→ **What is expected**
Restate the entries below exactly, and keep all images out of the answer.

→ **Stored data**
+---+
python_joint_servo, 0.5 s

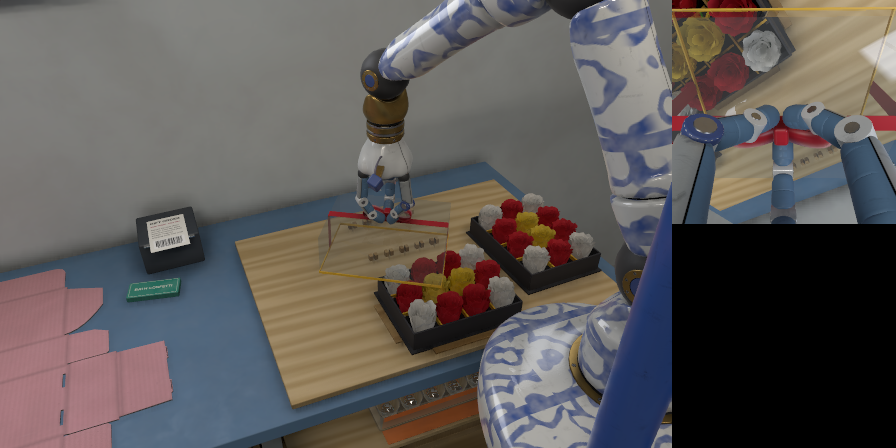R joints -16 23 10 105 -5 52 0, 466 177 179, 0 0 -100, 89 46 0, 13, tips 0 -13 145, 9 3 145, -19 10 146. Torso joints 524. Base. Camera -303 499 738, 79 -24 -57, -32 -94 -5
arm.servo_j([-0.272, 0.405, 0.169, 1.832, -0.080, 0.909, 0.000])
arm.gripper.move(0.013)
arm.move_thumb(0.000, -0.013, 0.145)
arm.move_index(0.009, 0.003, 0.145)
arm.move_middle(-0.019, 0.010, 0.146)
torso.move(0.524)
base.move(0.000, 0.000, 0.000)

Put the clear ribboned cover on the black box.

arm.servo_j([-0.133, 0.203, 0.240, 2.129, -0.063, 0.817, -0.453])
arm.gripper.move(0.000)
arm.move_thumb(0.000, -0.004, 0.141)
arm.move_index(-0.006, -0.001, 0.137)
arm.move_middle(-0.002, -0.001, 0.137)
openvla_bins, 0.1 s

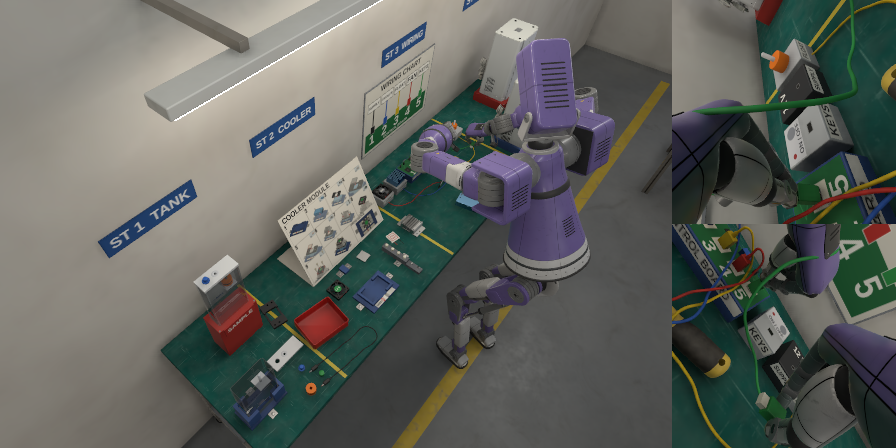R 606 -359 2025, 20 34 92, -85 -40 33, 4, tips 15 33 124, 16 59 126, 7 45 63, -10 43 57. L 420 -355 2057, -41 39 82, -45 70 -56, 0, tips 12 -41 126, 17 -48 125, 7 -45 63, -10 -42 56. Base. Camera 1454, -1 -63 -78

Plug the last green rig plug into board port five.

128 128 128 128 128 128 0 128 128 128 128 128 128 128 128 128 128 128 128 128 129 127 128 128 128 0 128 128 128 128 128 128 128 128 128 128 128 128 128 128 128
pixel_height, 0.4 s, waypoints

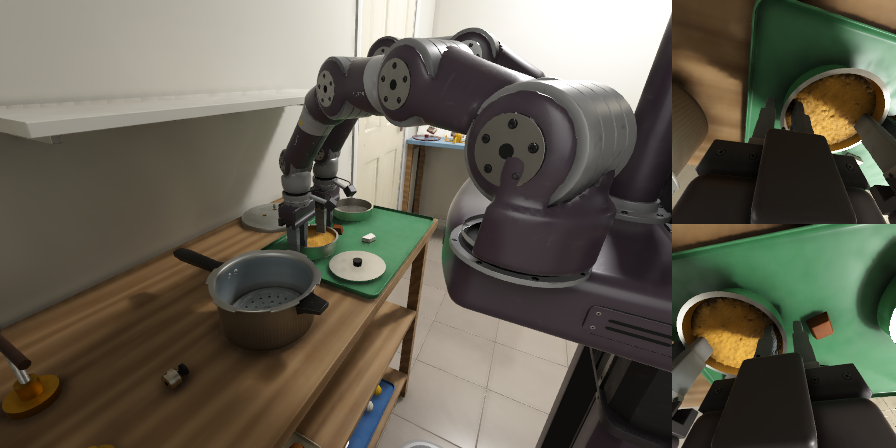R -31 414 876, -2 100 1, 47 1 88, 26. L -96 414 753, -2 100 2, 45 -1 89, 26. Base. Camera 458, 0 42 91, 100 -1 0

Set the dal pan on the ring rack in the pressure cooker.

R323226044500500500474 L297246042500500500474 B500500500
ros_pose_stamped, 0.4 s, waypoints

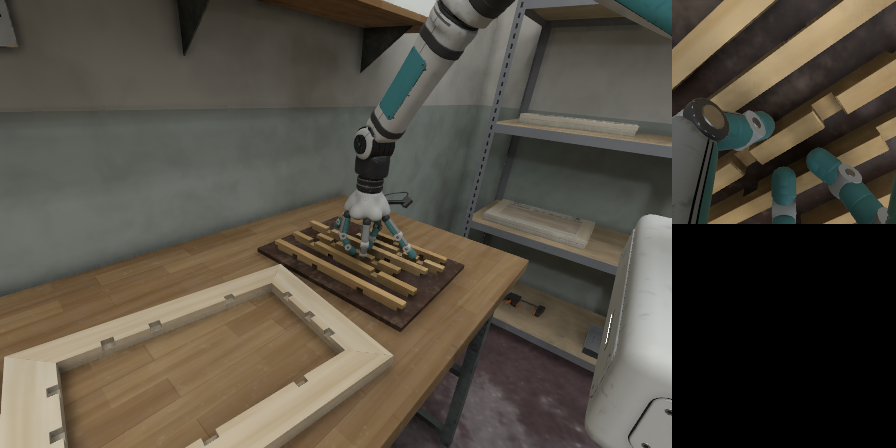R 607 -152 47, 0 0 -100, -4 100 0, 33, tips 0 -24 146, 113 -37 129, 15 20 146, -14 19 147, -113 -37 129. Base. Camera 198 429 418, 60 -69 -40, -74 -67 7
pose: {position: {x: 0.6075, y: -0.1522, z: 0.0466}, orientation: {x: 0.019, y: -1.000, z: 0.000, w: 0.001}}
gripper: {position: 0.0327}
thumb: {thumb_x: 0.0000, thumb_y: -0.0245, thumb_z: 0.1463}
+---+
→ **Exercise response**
python_joint_servo, 0.5 s

R joints -16 23 10 105 -5 52 0, 466 177 179, 0 0 -100, 89 46 0, 13, tips 0 -13 145, 9 3 145, -19 10 146. Torso joints 524. Base. Camera -303 499 738, 79 -24 -57, -32 -94 -5
arm.servo_j([-0.272, 0.405, 0.169, 1.832, -0.080, 0.909, 0.000])
arm.gripper.move(0.013)
arm.move_thumb(0.000, -0.013, 0.145)
arm.move_index(0.009, 0.003, 0.145)
arm.move_middle(-0.019, 0.010, 0.146)
torso.move(0.524)
base.move(0.000, 0.000, 0.000)

Put the clear ribboned cover on the black box.

arm.servo_j([-0.133, 0.203, 0.240, 2.129, -0.063, 0.817, -0.453])
arm.gripper.move(0.000)
arm.move_thumb(0.000, -0.004, 0.141)
arm.move_index(-0.006, -0.001, 0.137)
arm.move_middle(-0.002, -0.001, 0.137)
openvla_bins, 0.1 s

R 606 -359 2025, 20 34 92, -85 -40 33, 4, tips 15 33 124, 16 59 126, 7 45 63, -10 43 57. L 420 -355 2057, -41 39 82, -45 70 -56, 0, tips 12 -41 126, 17 -48 125, 7 -45 63, -10 -42 56. Base. Camera 1454, -1 -63 -78

Plug the last green rig plug into board port five.

128 128 128 128 128 128 0 128 128 128 128 128 128 128 128 128 128 128 128 128 129 127 128 128 128 0 128 128 128 128 128 128 128 128 128 128 128 128 128 128 128
pixel_height, 0.4 s, waypoints

R -31 414 876, -2 100 1, 47 1 88, 26. L -96 414 753, -2 100 2, 45 -1 89, 26. Base. Camera 458, 0 42 91, 100 -1 0

Set the dal pan on the ring rack in the pressure cooker.

R323226044500500500474 L297246042500500500474 B500500500
ros_pose_stamped, 0.4 s, waypoints

R 607 -152 47, 0 0 -100, -4 100 0, 33, tips 0 -24 146, 113 -37 129, 15 20 146, -14 19 147, -113 -37 129. Base. Camera 198 429 418, 60 -69 -40, -74 -67 7
pose: {position: {x: 0.6075, y: -0.1522, z: 0.0466}, orientation: {x: 0.019, y: -1.000, z: 0.000, w: 0.001}}
gripper: {position: 0.0327}
thumb: {thumb_x: 0.0000, thumb_y: -0.0245, thumb_z: 0.1463}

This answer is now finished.